Comments (9)
Hi there, this is one of the areas we're looking at improving in the near future. Its not a simple decision to base the server identifier in either way.
The arguments for IP instead of hostname are mainly
- indexing (much faster to index integers than say varchar)
- storage (4bytes vs LengthOfHostname+1)
However, you do present a valid case, so maybe we could look into make this a configurable knob to switch between ip/host. Would that be an acceptable solution for you?
As a side note, would you be interested in sharing some details on the setups so that we could try to figure a workaround? How did you configure syslog on your docker images, what syslog daemon(s) you run on the sending side?
from echofish.
The arguments for IP instead of hostname are mainly
indexing (much faster to index integers than say varchar)
storage (4bytes vs LengthOfHostname+1)
You could add an auto_increment key as primary key in the host table. This column could be used as foreign key in others tables like archive and syslog.
However, you do present a valid case, so maybe we could look into make this a configurable knob to switch between ip/host. Would that be an acceptable solution for you?
This would be ok for me.
As a side note, would you be interested in sharing some details on the setups so that we could try to figure a workaround? How did you configure syslog on your docker images, what syslog daemon(s) you run on the sending side?
All servers are using rsyslog on Ubuntu servers. Containers are plain LXC (no docker), running also rsyslog. Servers and containers forwards the logs into one central dedicated rsyslog server, also running Ubuntu.
On all servers/containers, I have this in /etc/rsyslog.d/90-remote.conf:
*.* @@a.b.c.d:514
from echofish.
Hi,
I looked into ways that might get you around this situation, until we come up with a sane fix to combat this.
A syslog relay could be setup "in the middle" (on the host that runs the containers) and instructed to replace 'Host' with 'Source-IP'.

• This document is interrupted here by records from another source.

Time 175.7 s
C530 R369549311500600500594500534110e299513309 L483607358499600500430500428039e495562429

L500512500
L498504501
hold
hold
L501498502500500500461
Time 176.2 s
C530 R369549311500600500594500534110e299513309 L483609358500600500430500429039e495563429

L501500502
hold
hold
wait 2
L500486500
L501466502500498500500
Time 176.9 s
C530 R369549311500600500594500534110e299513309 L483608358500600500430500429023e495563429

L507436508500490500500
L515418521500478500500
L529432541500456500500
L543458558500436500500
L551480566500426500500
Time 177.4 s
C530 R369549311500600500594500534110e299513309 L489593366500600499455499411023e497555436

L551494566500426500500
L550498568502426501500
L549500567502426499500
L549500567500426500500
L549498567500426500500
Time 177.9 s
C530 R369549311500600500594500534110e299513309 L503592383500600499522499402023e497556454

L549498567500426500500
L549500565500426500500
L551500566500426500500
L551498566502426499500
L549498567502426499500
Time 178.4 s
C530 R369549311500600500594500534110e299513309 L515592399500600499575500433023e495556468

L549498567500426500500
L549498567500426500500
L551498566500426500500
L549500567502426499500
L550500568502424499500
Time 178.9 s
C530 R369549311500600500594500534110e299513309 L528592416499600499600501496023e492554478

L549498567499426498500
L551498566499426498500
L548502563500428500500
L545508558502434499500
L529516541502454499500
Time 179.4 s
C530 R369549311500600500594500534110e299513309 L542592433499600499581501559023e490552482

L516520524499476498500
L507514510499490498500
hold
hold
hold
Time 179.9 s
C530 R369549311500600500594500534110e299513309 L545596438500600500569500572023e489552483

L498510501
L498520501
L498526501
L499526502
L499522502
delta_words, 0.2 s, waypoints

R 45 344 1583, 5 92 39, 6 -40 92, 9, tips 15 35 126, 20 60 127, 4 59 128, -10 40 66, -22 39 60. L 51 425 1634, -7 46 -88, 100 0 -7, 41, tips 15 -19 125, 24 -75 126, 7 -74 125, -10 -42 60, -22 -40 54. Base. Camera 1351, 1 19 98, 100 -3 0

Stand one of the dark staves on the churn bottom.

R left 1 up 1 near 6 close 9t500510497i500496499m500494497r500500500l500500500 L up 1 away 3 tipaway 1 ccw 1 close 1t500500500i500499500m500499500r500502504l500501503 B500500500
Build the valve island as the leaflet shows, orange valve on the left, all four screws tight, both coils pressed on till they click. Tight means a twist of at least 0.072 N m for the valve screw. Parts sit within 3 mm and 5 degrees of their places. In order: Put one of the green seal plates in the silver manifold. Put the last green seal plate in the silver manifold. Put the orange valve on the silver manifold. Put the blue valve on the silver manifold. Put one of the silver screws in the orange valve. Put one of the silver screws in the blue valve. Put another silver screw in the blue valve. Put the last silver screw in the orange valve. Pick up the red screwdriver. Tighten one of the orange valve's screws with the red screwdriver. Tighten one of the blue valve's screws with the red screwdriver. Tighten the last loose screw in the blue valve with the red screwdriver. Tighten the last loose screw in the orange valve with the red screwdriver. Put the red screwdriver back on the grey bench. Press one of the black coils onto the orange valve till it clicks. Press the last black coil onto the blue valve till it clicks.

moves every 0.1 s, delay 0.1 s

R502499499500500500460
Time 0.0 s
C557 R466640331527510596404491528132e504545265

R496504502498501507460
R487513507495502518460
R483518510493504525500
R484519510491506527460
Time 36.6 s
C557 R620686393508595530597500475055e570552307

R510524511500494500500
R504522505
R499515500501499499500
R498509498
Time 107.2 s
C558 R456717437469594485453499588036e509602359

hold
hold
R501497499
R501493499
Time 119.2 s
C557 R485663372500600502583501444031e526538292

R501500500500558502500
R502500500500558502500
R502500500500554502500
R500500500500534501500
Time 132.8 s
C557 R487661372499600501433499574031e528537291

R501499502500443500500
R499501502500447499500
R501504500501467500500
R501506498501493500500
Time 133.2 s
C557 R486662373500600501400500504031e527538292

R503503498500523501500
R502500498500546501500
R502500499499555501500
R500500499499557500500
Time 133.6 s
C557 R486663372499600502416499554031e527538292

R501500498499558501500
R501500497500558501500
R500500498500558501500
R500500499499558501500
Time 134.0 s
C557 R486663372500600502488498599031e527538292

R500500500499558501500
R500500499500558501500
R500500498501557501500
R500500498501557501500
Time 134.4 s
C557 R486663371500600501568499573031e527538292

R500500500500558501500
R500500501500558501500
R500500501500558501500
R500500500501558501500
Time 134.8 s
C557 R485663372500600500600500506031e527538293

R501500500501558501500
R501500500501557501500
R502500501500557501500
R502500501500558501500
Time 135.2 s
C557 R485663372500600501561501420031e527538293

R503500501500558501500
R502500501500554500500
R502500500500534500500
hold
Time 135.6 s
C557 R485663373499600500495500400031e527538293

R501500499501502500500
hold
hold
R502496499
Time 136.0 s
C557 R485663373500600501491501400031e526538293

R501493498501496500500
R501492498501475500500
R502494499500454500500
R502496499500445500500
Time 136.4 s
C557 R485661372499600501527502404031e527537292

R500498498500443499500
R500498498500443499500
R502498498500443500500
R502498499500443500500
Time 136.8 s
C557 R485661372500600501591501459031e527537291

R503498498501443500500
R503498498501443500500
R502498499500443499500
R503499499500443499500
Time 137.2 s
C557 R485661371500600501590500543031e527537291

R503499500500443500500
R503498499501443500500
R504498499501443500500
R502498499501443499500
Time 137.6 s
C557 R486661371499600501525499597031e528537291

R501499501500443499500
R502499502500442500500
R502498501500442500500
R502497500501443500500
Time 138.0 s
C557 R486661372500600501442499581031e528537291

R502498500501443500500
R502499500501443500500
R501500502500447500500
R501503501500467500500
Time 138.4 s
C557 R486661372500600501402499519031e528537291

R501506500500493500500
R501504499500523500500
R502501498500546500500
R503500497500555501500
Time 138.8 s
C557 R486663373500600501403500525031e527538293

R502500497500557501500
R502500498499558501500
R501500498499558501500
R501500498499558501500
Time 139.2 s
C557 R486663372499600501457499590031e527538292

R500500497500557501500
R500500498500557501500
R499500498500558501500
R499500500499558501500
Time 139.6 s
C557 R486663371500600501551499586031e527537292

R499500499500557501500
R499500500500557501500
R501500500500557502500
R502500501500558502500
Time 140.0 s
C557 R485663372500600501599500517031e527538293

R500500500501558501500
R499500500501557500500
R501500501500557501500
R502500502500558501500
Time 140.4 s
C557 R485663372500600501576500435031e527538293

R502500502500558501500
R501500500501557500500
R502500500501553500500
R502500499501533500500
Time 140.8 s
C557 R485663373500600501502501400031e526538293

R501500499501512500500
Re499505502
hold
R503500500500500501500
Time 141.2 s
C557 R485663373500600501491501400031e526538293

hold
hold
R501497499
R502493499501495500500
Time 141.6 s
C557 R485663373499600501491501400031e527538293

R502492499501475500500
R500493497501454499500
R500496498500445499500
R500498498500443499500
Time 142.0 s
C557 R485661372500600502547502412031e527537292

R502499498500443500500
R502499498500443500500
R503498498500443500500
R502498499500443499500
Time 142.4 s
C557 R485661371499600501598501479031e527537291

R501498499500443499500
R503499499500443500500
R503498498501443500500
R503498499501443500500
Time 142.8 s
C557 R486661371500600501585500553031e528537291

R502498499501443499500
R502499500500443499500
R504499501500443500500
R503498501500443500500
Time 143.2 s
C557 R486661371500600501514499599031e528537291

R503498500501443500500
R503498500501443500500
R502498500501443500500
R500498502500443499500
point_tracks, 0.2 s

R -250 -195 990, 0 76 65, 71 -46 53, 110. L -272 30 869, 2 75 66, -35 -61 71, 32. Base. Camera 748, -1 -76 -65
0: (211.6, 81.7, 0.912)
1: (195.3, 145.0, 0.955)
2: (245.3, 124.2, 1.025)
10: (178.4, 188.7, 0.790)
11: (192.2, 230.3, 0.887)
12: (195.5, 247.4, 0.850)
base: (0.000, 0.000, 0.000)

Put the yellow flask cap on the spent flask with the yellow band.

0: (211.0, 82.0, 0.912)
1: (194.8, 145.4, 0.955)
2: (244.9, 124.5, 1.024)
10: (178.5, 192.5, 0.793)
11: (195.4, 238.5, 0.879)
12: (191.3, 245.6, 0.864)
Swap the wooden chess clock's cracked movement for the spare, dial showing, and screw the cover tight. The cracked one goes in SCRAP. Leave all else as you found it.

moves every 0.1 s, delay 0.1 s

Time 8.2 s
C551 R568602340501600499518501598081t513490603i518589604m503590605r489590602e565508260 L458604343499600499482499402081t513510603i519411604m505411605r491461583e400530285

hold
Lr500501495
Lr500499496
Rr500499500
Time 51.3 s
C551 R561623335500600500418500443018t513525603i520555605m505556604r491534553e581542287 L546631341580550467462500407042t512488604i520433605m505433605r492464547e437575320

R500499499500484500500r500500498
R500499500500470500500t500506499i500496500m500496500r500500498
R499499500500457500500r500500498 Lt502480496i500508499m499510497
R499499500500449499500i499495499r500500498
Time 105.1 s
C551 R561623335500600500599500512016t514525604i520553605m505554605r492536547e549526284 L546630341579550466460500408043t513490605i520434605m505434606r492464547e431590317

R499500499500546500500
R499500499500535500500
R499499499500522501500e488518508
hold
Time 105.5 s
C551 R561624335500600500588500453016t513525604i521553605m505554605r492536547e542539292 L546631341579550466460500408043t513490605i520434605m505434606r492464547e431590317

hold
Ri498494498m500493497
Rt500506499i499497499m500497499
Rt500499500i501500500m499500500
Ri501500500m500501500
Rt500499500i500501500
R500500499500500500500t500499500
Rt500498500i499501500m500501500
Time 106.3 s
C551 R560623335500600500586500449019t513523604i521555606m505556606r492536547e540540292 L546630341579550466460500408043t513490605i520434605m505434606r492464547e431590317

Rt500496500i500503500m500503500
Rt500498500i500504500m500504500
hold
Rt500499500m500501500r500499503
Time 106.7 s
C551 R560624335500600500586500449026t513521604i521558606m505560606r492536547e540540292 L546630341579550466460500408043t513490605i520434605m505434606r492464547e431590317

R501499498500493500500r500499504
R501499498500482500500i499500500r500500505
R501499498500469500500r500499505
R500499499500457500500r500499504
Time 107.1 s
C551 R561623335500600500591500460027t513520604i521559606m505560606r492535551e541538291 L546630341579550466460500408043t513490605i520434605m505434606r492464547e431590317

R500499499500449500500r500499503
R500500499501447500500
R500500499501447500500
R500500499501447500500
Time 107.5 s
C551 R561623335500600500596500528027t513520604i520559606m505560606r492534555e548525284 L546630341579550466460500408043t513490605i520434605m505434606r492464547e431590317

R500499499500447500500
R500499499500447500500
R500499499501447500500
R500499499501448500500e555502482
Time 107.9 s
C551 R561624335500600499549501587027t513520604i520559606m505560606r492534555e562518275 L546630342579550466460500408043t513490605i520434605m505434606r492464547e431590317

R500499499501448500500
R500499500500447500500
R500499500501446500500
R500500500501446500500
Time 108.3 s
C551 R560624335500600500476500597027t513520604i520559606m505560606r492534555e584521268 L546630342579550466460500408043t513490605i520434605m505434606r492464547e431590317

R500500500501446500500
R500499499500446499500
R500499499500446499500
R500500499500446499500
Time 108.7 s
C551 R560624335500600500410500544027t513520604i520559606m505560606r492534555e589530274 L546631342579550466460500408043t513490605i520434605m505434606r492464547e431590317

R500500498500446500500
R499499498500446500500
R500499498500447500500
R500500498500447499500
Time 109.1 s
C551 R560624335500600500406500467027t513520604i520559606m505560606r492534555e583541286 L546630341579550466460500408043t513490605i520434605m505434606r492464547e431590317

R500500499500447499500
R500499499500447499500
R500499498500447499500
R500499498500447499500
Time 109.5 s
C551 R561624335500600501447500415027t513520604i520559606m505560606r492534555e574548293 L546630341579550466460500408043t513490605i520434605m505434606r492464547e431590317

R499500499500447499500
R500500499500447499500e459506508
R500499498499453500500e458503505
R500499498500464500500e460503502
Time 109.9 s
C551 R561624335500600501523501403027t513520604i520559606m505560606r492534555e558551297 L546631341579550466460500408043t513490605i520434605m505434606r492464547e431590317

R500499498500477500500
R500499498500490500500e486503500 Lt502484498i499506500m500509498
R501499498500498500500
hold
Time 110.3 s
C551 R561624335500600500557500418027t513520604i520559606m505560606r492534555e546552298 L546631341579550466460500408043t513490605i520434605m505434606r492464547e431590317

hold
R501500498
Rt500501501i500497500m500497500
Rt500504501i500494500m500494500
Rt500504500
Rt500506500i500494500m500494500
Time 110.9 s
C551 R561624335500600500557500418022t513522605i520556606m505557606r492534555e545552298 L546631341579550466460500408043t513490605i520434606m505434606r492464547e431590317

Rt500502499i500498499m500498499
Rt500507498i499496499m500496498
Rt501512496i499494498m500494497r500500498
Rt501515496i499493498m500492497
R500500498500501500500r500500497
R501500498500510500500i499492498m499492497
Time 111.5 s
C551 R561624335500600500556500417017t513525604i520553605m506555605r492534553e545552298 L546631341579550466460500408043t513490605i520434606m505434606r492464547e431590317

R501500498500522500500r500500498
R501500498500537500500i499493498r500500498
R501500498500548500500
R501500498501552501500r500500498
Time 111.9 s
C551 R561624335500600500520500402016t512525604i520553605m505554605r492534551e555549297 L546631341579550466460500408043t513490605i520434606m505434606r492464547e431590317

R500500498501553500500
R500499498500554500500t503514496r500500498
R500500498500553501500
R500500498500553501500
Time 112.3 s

The loghost can then be configured to use the Host field (instead of 'Source-IP') for messages arriving from the relay.
Not a pretty solution, but i got it working in a test environment.
If you have many hosts running NAT-ed containers, you would need to setup a relay on each host and make sure all containers have unique ip address (even if they are contained in different hosts).
So in case it fits your needs, i will detail the relevant configuration (for rsyslog).
List of hosts:
- 192.168.0.2 A container running behind NAT.
- 10.0.0.2 A host running linux containers. In the private network 192.168.0.0/24, its IP is 192.168.0.1.
- 10.0.0.1 Echofish's rsyslog (the final destination inserting to mysql)
The client (192.168.0.2) forwards to the syslog relay (192.168.0.1):
*.* @192.168.0.1
The syslog relay (192.168.0.1 and 10.0.0.2) forwards logs to echofish (10.0.0.1):
$ModLoad imudp.so
$UDPServerRun 514
$template ReplaceHostWithIP, "<%pri%> %timestamp% %fromhost-ip% %syslogtag% %msg%\n"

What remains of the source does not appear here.